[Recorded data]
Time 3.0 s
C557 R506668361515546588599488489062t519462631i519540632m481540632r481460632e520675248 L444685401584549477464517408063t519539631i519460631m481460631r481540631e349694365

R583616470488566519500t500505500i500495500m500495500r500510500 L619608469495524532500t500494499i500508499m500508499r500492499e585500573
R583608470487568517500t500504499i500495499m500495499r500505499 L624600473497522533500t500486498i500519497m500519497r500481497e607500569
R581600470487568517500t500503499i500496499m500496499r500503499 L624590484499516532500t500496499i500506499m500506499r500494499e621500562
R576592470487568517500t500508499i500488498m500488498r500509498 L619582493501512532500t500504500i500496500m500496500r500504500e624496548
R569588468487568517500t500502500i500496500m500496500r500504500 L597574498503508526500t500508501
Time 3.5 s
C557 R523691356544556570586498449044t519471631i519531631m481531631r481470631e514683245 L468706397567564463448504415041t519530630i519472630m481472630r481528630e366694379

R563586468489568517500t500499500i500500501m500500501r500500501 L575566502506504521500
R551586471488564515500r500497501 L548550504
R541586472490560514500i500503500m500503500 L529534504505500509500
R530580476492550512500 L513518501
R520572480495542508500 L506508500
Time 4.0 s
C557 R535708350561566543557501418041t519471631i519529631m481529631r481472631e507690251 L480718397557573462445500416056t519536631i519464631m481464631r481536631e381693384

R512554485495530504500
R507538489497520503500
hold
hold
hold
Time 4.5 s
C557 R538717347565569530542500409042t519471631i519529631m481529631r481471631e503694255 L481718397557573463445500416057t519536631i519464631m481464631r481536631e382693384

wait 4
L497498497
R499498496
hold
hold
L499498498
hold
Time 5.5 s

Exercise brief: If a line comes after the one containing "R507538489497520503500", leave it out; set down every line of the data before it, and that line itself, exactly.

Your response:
Time 3.0 s
C557 R506668361515546588599488489062t519462631i519540632m481540632r481460632e520675248 L444685401584549477464517408063t519539631i519460631m481460631r481540631e349694365

R583616470488566519500t500505500i500495500m500495500r500510500 L619608469495524532500t500494499i500508499m500508499r500492499e585500573
R583608470487568517500t500504499i500495499m500495499r500505499 L624600473497522533500t500486498i500519497m500519497r500481497e607500569
R581600470487568517500t500503499i500496499m500496499r500503499 L624590484499516532500t500496499i500506499m500506499r500494499e621500562
R576592470487568517500t500508499i500488498m500488498r500509498 L619582493501512532500t500504500i500496500m500496500r500504500e624496548
R569588468487568517500t500502500i500496500m500496500r500504500 L597574498503508526500t500508501
Time 3.5 s
C557 R523691356544556570586498449044t519471631i519531631m481531631r481470631e514683245 L468706397567564463448504415041t519530630i519472630m481472630r481528630e366694379

R563586468489568517500t500499500i500500501m500500501r500500501 L575566502506504521500
R551586471488564515500r500497501 L548550504
R541586472490560514500i500503500m500503500 L529534504505500509500
R530580476492550512500 L513518501
R520572480495542508500 L506508500
Time 4.0 s
C557 R535708350561566543557501418041t519471631i519529631m481529631r481472631e507690251 L480718397557573462445500416056t519536631i519464631m481464631r481536631e381693384

R512554485495530504500
R507538489497520503500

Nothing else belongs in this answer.